(leetcode)二叉树的前序遍历-c语言实现
给定一个二叉树,返回它的 前序 遍历。
示例:
输入: [1,null,2,3] 1 \ 2 / 3 输出: [1,2,3]
进阶: 递归算法很简单,你可以通过迭代算法完成吗?
前序遍历
前序遍历首先访问根节点,然后遍历左子树,最后遍历右子树。
用c语言来实现比较麻烦,现在大概介绍下我的思路,首先题目先要实现一个前序遍历,如果用递归,会比较简单,几行代码就可以实现,但是现在要求使用迭代发来实现。整个遍历过程是,访问根节点,然后遍历其左子树,然后再看左子树是否有其左孩子和右孩子。因为在查看左孩子之后,还要再查看根节点的右孩子,所以每次需要把根节点记录下来,需要存在栈中。所以我们需要实现一个栈,有压栈和出栈操作。
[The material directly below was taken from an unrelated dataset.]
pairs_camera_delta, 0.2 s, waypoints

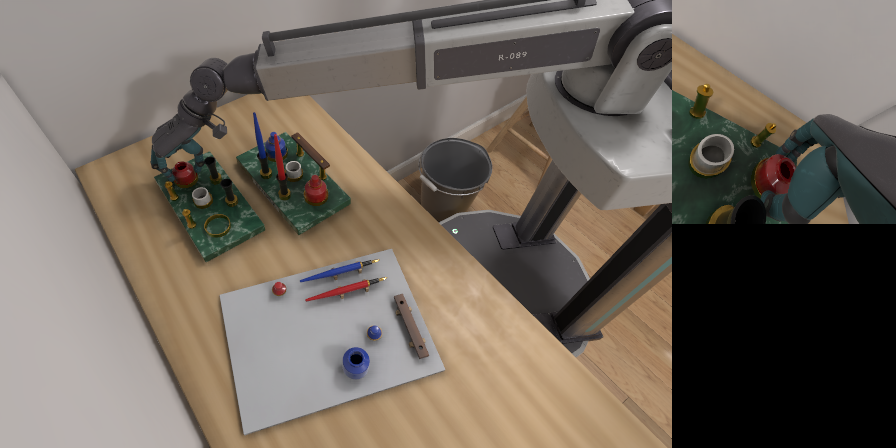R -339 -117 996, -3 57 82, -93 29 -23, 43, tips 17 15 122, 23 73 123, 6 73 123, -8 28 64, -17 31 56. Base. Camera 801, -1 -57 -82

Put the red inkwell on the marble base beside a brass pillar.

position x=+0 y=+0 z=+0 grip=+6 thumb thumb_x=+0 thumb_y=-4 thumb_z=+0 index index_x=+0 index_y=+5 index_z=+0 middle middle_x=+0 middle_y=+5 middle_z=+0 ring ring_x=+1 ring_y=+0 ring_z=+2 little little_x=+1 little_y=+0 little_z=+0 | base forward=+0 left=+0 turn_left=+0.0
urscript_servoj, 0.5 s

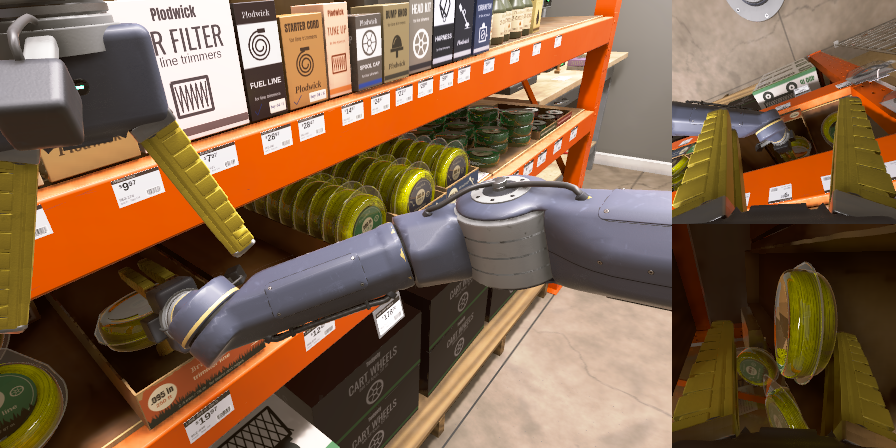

另外我们需要一个链表来存放已经访问过的节点,到最后,需要把这些节点统一存储到一个数组中,然后返回。
下面来看下我码的代码
/* 链表节点 用于存储输出结果 */ struct listNode { int val; struct listNode *next; }; struct list { int count; struct listNode *head; struct listNode *tail; }; /* 栈节点,用于存储已经遍历过的根节点 */ struct StackNode { void *entry; struct StackNode *next; }; struct stack { struct StackNode *top; }; void init_stack(struct stack *s) { s->top = NULL; } void stack_push(struct stack *s, void *np) { struct StackNode *node = malloc(sizeof(struct StackNode)); node->entry = np; node->next = s->top; s->top = node; }; void *stack_pop(struct stack *s) { struct StackNode *np = s->top; void *node = np->entry; s->top = np->next; free(np); return node; }; bool isEmpty(struct stack *s) { return (s->top == NULL) ? true : false; } void init_list(struct list *l) { l->count = 0; l->head = NULL; l->tail = NULL; } void add_new_node(struct list *l, struct listNode *node) { if (!l->head) { l->head = node; l->tail = node; l->count = 1; return; } l->tail->next = node; l->tail = node; l->count++; }
这些是辅助函数
int* preorderTraversal(struct TreeNode* root, int* returnSize){ struct TreeNode *pNode = root; struct listNode *newNode = NULL; struct list *l = malloc(sizeof(struct list)); struct stack *s = malloc(sizeof(struct stack)); int *r = NULL; int i = 0; struct listNode *head = NULL; init_list(l); init_stack(s); while (pNode != NULL || !isEmpty(s)) { if (pNode != NULL) { newNode = malloc(sizeof(struct listNode)); newNode->val = pNode->val; newNode->next = NULL; add_new_node(l, newNode); stack_push(s, (void *)pNode); pNode = pNode->left; } else { pNode = (struct TreeNode *)stack_pop(s); pNode = pNode->right; } } r = malloc(sizeof(int) * l->count); head = l->head; while(head && i < l->count) { r[i] = head->val; i++; head = head->next; } *returnSize = l->count; return r; }
这个是具体的前序遍历函数。
对应的中序遍历的核心代码如下:
while (pNode != NULL || !isEmpty(s))
{
if (pNode != NULL)
{
stack_push(s, (void *)pNode);
pNode = pNode->left;
}
else
{
pNode = (struct TreeNode *)stack_pop(s);
newNode = malloc(sizeof(struct listNode));
newNode->val = pNode->val;
newNode->next = NULL;
add_new_node(l, newNode);
pNode = pNode->right;
}
}
后序遍历如下:
while (pNode != NULL || !isEmpty(s))
{
if (pNode != NULL)
{
stack_push(s, (void *)pNode);
pNode = pNode->left;
}
else
{
seek = (struct TreeNode *)stack_seek(s);
if (seek->right == NULL || last == seek->right)
{
stack_pop(s);
newNode = malloc(sizeof(struct listNode));
newNode->val = seek->val;
newNode->next = NULL;
add_new_node(l, newNode);
last = seek;
}
else
{
pNode = seek->right;
}
}
}